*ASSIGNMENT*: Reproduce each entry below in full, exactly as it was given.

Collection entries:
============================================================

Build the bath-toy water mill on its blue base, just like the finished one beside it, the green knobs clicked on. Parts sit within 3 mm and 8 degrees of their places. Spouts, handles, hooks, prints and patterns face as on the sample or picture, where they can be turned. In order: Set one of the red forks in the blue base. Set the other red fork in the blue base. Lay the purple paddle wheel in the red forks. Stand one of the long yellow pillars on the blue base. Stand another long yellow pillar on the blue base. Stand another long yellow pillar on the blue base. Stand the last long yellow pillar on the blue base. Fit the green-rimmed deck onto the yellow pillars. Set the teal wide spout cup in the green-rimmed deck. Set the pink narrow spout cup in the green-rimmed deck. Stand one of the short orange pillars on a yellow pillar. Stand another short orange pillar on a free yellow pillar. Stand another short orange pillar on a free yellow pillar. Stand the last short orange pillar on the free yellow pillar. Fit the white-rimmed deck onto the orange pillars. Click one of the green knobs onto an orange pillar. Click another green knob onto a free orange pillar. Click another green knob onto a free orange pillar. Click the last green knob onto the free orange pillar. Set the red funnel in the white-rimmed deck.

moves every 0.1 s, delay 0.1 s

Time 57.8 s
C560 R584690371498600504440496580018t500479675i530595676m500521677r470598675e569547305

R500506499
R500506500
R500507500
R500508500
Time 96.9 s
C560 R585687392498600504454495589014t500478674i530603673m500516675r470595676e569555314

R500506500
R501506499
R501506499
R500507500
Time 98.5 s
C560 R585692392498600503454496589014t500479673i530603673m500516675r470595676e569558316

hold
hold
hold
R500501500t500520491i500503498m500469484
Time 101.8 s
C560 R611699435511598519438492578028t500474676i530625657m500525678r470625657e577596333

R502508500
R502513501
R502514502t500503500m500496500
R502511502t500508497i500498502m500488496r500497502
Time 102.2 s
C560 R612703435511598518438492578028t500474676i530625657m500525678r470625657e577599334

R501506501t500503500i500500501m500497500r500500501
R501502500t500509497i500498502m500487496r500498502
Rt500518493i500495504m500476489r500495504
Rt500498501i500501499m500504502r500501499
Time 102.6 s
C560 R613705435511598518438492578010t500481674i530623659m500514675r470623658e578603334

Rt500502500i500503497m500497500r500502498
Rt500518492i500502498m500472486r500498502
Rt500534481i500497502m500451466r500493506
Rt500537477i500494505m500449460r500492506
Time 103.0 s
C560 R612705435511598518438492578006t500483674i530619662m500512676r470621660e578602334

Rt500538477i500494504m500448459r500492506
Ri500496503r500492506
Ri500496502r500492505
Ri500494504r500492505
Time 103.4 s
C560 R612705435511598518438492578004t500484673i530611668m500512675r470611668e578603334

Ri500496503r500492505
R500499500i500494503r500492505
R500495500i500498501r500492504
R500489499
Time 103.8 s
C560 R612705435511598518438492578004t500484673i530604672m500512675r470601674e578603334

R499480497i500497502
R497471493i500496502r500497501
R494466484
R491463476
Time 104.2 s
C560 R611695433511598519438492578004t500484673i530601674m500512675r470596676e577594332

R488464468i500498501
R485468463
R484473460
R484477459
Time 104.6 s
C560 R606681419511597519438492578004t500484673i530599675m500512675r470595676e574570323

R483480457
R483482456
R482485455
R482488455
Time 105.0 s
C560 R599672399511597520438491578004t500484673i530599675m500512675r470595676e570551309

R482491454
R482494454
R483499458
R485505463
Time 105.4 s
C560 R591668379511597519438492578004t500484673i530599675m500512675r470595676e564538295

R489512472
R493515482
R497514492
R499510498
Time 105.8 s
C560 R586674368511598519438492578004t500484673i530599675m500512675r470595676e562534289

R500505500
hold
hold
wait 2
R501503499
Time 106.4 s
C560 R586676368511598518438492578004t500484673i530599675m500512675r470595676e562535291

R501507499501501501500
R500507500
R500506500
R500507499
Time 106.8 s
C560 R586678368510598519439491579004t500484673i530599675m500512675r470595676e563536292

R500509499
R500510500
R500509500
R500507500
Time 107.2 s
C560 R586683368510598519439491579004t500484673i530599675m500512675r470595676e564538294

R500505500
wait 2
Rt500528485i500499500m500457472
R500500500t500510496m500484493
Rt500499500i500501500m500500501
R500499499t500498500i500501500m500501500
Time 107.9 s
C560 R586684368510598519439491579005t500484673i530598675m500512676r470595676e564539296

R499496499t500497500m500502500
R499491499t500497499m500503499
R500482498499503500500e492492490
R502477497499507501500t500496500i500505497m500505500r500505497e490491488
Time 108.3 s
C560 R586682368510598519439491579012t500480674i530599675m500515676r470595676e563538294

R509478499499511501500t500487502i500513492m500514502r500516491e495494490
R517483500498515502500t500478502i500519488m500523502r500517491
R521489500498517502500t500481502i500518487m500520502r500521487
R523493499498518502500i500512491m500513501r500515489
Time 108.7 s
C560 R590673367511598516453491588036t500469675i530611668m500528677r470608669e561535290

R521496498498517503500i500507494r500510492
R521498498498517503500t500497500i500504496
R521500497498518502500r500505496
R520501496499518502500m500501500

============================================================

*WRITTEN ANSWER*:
Build the bath-toy water mill on its blue base, just like the finished one beside it, the green knobs clicked on. Parts sit within 3 mm and 8 degrees of their places. Spouts, handles, hooks, prints and patterns face as on the sample or picture, where they can be turned. In order: Set one of the red forks in the blue base. Set the other red fork in the blue base. Lay the purple paddle wheel in the red forks. Stand one of the long yellow pillars on the blue base. Stand another long yellow pillar on the blue base. Stand another long yellow pillar on the blue base. Stand the last long yellow pillar on the blue base. Fit the green-rimmed deck onto the yellow pillars. Set the teal wide spout cup in the green-rimmed deck. Set the pink narrow spout cup in the green-rimmed deck. Stand one of the short orange pillars on a yellow pillar. Stand another short orange pillar on a free yellow pillar. Stand another short orange pillar on a free yellow pillar. Stand the last short orange pillar on the free yellow pillar. Fit the white-rimmed deck onto the orange pillars. Click one of the green knobs onto an orange pillar. Click another green knob onto a free orange pillar. Click another green knob onto a free orange pillar. Click the last green knob onto the free orange pillar. Set the red funnel in the white-rimmed deck.

moves every 0.1 s, delay 0.1 s

Time 57.8 s
C560 R584690371498600504440496580018t500479675i530595676m500521677r470598675e569547305

R500506499
R500506500
R500507500
R500508500
Time 96.9 s
C560 R585687392498600504454495589014t500478674i530603673m500516675r470595676e569555314

R500506500
R501506499
R501506499
R500507500
Time 98.5 s
C560 R585692392498600503454496589014t500479673i530603673m500516675r470595676e569558316

hold
hold
hold
R500501500t500520491i500503498m500469484
Time 101.8 s
C560 R611699435511598519438492578028t500474676i530625657m500525678r470625657e577596333

R502508500
R502513501
R502514502t500503500m500496500
R502511502t500508497i500498502m500488496r500497502
Time 102.2 s
C560 R612703435511598518438492578028t500474676i530625657m500525678r470625657e577599334

R501506501t500503500i500500501m500497500r500500501
R501502500t500509497i500498502m500487496r500498502
Rt500518493i500495504m500476489r500495504
Rt500498501i500501499m500504502r500501499
Time 102.6 s
C560 R613705435511598518438492578010t500481674i530623659m500514675r470623658e578603334

Rt500502500i500503497m500497500r500502498
Rt500518492i500502498m500472486r500498502
Rt500534481i500497502m500451466r500493506
Rt500537477i500494505m500449460r500492506
Time 103.0 s
C560 R612705435511598518438492578006t500483674i530619662m500512676r470621660e578602334

Rt500538477i500494504m500448459r500492506
Ri500496503r500492506
Ri500496502r500492505
Ri500494504r500492505
Time 103.4 s
C560 R612705435511598518438492578004t500484673i530611668m500512675r470611668e578603334

Ri500496503r500492505
R500499500i500494503r500492505
R500495500i500498501r500492504
R500489499
Time 103.8 s
C560 R612705435511598518438492578004t500484673i530604672m500512675r470601674e578603334

R499480497i500497502
R497471493i500496502r500497501
R494466484
R491463476
Time 104.2 s
C560 R611695433511598519438492578004t500484673i530601674m500512675r470596676e577594332

R488464468i500498501
R485468463
R484473460
R484477459
Time 104.6 s
C560 R606681419511597519438492578004t500484673i530599675m500512675r470595676e574570323

R483480457
R483482456
R482485455
R482488455
Time 105.0 s
C560 R599672399511597520438491578004t500484673i530599675m500512675r470595676e570551309

R482491454
R482494454
R483499458
R485505463
Time 105.4 s
C560 R591668379511597519438492578004t500484673i530599675m500512675r470595676e564538295

R489512472
R493515482
R497514492
R499510498
Time 105.8 s
C560 R586674368511598519438492578004t500484673i530599675m500512675r470595676e562534289

R500505500
hold
hold
wait 2
R501503499
Time 106.4 s
C560 R586676368511598518438492578004t500484673i530599675m500512675r470595676e562535291

R501507499501501501500
R500507500
R500506500
R500507499
Time 106.8 s
C560 R586678368510598519439491579004t500484673i530599675m500512675r470595676e563536292

R500509499
R500510500
R500509500
R500507500
Time 107.2 s
C560 R586683368510598519439491579004t500484673i530599675m500512675r470595676e564538294

R500505500
wait 2
Rt500528485i500499500m500457472
R500500500t500510496m500484493
Rt500499500i500501500m500500501
R500499499t500498500i500501500m500501500
Time 107.9 s
C560 R586684368510598519439491579005t500484673i530598675m500512676r470595676e564539296

R499496499t500497500m500502500
R499491499t500497499m500503499
R500482498499503500500e492492490
R502477497499507501500t500496500i500505497m500505500r500505497e490491488
Time 108.3 s
C560 R586682368510598519439491579012t500480674i530599675m500515676r470595676e563538294

R509478499499511501500t500487502i500513492m500514502r500516491e495494490
R517483500498515502500t500478502i500519488m500523502r500517491
R521489500498517502500t500481502i500518487m500520502r500521487
R523493499498518502500i500512491m500513501r500515489
Time 108.7 s
C560 R590673367511598516453491588036t500469675i530611668m500528677r470608669e561535290

R521496498498517503500i500507494r500510492
R521498498498517503500t500497500i500504496
R521500497498518502500r500505496
R520501496499518502500m500501500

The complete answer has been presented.